M2M authentication and authorization with OAuth 2.0 and OpenID Connect

In this article we will talk about how to manage machine to machine (M2M) authentication through the OAuth 2.0 authorization protocol. We will try to shed some light on the differences among authorization, authentication and the authorization delegation mechanism. We will refer to the OpenID Connect 1.0 (OIDC) specification from which we took inspiration for the implementation of authentication methods.

In the next article instead, we will illustrate and describe our implementation of the M2M authentication and authorization mechanism through the Client Credentials component.

 

Introduction

Sooner or later you need to expose data via APIs and you need to make data available for consumption only to designated customers.

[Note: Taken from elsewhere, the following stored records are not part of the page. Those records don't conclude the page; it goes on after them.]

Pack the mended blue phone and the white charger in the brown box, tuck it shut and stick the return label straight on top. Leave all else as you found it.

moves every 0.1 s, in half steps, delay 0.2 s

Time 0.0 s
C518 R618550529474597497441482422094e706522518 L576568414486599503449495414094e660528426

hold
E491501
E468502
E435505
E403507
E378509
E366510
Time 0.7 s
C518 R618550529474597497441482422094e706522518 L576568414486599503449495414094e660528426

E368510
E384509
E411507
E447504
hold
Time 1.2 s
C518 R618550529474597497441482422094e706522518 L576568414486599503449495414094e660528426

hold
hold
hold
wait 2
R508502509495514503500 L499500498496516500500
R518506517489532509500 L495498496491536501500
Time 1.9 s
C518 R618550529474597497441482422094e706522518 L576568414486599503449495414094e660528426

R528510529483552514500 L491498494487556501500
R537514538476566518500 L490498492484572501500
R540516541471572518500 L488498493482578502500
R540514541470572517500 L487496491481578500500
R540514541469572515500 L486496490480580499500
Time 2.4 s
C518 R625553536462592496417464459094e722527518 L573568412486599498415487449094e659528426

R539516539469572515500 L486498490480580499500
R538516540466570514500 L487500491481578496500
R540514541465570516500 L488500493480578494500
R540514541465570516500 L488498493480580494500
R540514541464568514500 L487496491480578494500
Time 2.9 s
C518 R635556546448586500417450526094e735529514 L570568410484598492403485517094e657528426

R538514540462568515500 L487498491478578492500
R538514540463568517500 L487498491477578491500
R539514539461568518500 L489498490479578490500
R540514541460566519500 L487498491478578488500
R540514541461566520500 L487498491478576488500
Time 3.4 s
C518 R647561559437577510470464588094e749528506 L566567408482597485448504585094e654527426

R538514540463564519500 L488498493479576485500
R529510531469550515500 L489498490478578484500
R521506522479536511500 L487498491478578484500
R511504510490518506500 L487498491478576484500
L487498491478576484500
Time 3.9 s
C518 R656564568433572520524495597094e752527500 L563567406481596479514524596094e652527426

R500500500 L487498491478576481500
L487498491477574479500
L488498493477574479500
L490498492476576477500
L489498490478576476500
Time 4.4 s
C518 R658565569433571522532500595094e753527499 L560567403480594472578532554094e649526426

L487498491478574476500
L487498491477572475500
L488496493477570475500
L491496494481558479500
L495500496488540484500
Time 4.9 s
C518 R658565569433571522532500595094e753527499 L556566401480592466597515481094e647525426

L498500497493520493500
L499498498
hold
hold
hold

Several projects come into play such as login, credentials, tokens, permissions, authorization, authentication, the flow and order in which certain actions must be performed, and so on. Each of these actions has a precise meaning and boundary. So let's try to clarify a bit.

 

Authentication and Authorization: what are the differences?

First we explain the difference between authentication and authorization, two terms often used interchangeably, but which actually have two different meanings and functions.

Authentication allows you to verify that the caller is who he claims to be and therefore to verify his identity. This operation is done through the validation of credentials which can be passwords, biometric data, digital signatures and other methods based on the level of security required by the system. Authentication is usually performed before authorization.
Once the user is authenticated, the authorization establishes the resources they can access by assigning user permissions, rules and policies.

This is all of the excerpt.